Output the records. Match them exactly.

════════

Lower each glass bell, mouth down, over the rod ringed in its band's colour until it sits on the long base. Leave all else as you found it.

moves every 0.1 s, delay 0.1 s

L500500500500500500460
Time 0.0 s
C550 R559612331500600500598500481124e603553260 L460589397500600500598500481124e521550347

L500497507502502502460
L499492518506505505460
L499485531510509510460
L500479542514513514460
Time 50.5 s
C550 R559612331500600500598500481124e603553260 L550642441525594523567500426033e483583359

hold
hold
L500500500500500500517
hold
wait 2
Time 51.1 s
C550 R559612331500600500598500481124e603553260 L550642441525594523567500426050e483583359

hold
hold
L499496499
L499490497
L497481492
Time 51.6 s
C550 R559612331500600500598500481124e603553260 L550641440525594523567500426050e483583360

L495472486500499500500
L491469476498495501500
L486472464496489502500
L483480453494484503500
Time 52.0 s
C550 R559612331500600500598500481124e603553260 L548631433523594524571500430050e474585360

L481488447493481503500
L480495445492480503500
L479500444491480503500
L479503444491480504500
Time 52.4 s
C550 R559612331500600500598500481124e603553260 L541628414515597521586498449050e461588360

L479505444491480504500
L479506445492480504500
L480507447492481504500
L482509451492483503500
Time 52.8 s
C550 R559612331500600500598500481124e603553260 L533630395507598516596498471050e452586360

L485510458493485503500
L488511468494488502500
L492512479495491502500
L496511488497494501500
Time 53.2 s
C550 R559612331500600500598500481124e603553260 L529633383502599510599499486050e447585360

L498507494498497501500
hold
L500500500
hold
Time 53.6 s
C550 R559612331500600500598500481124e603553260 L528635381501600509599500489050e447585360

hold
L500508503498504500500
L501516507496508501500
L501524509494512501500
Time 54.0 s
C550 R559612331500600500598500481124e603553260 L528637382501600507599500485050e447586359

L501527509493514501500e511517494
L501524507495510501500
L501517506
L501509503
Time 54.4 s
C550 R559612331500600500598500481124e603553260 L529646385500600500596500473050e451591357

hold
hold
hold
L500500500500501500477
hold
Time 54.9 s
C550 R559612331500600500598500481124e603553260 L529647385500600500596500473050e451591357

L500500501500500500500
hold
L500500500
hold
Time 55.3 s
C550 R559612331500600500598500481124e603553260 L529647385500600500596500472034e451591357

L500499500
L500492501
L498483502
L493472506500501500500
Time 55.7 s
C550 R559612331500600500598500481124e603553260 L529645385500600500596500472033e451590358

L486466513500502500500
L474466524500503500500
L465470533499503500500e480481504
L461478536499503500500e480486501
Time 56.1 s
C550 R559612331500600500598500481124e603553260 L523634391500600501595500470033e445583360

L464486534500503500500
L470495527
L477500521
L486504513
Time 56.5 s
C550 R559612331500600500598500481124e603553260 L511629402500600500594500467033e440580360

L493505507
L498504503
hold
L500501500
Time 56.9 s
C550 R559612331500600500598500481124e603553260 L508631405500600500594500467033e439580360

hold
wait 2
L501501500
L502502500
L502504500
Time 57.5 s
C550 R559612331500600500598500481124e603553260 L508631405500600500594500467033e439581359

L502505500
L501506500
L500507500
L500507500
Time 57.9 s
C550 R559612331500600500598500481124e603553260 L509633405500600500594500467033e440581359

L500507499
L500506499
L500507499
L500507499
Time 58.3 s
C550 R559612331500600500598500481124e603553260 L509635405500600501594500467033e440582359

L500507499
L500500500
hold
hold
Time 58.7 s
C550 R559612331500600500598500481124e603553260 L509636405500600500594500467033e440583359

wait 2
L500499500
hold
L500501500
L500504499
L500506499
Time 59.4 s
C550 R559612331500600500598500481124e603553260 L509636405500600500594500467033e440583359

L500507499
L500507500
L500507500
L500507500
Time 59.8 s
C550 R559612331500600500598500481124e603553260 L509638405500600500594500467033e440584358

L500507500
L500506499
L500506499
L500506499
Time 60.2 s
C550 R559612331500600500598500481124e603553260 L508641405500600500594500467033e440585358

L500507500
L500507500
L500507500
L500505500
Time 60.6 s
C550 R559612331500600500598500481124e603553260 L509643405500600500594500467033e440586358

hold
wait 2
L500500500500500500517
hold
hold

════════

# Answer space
Lower each glass bell, mouth down, over the rod ringed in its band's colour until it sits on the long base. Leave all else as you found it.

moves every 0.1 s, delay 0.1 s

L500500500500500500460
Time 0.0 s
C550 R559612331500600500598500481124e603553260 L460589397500600500598500481124e521550347

L500497507502502502460
L499492518506505505460
L499485531510509510460
L500479542514513514460
Time 50.5 s
C550 R559612331500600500598500481124e603553260 L550642441525594523567500426033e483583359

hold
hold
L500500500500500500517
hold
wait 2
Time 51.1 s
C550 R559612331500600500598500481124e603553260 L550642441525594523567500426050e483583359

hold
hold
L499496499
L499490497
L497481492
Time 51.6 s
C550 R559612331500600500598500481124e603553260 L550641440525594523567500426050e483583360

L495472486500499500500
L491469476498495501500
L486472464496489502500
L483480453494484503500
Time 52.0 s
C550 R559612331500600500598500481124e603553260 L548631433523594524571500430050e474585360

L481488447493481503500
L480495445492480503500
L479500444491480503500
L479503444491480504500
Time 52.4 s
C550 R559612331500600500598500481124e603553260 L541628414515597521586498449050e461588360

L479505444491480504500
L479506445492480504500
L480507447492481504500
L482509451492483503500
Time 52.8 s
C550 R559612331500600500598500481124e603553260 L533630395507598516596498471050e452586360

L485510458493485503500
L488511468494488502500
L492512479495491502500
L496511488497494501500
Time 53.2 s
C550 R559612331500600500598500481124e603553260 L529633383502599510599499486050e447585360

L498507494498497501500
hold
L500500500
hold
Time 53.6 s
C550 R559612331500600500598500481124e603553260 L528635381501600509599500489050e447585360

hold
L500508503498504500500
L501516507496508501500
L501524509494512501500
Time 54.0 s
C550 R559612331500600500598500481124e603553260 L528637382501600507599500485050e447586359

L501527509493514501500e511517494
L501524507495510501500
L501517506
L501509503
Time 54.4 s
C550 R559612331500600500598500481124e603553260 L529646385500600500596500473050e451591357

hold
hold
hold
L500500500500501500477
hold
Time 54.9 s
C550 R559612331500600500598500481124e603553260 L529647385500600500596500473050e451591357

L500500501500500500500
hold
L500500500
hold
Time 55.3 s
C550 R559612331500600500598500481124e603553260 L529647385500600500596500472034e451591357

L500499500
L500492501
L498483502
L493472506500501500500
Time 55.7 s
C550 R559612331500600500598500481124e603553260 L529645385500600500596500472033e451590358

L486466513500502500500
L474466524500503500500
L465470533499503500500e480481504
L461478536499503500500e480486501
Time 56.1 s
C550 R559612331500600500598500481124e603553260 L523634391500600501595500470033e445583360

L464486534500503500500
L470495527
L477500521
L486504513
Time 56.5 s
C550 R559612331500600500598500481124e603553260 L511629402500600500594500467033e440580360

L493505507
L498504503
hold
L500501500
Time 56.9 s
C550 R559612331500600500598500481124e603553260 L508631405500600500594500467033e439580360

hold
wait 2
L501501500
L502502500
L502504500
Time 57.5 s
C550 R559612331500600500598500481124e603553260 L508631405500600500594500467033e439581359

L502505500
L501506500
L500507500
L500507500
Time 57.9 s
C550 R559612331500600500598500481124e603553260 L509633405500600500594500467033e440581359

L500507499
L500506499
L500507499
L500507499
Time 58.3 s
C550 R559612331500600500598500481124e603553260 L509635405500600501594500467033e440582359

L500507499
L500500500
hold
hold
Time 58.7 s
C550 R559612331500600500598500481124e603553260 L509636405500600500594500467033e440583359

wait 2
L500499500
hold
L500501500
L500504499
L500506499
Time 59.4 s
C550 R559612331500600500598500481124e603553260 L509636405500600500594500467033e440583359

L500507499
L500507500
L500507500
L500507500
Time 59.8 s
C550 R559612331500600500598500481124e603553260 L509638405500600500594500467033e440584358

L500507500
L500506499
L500506499
L500506499
Time 60.2 s
C550 R559612331500600500598500481124e603553260 L508641405500600500594500467033e440585358

L500507500
L500507500
L500507500
L500505500
Time 60.6 s
C550 R559612331500600500598500481124e603553260 L509643405500600500594500467033e440586358

hold
wait 2
L500500500500500500517
hold
hold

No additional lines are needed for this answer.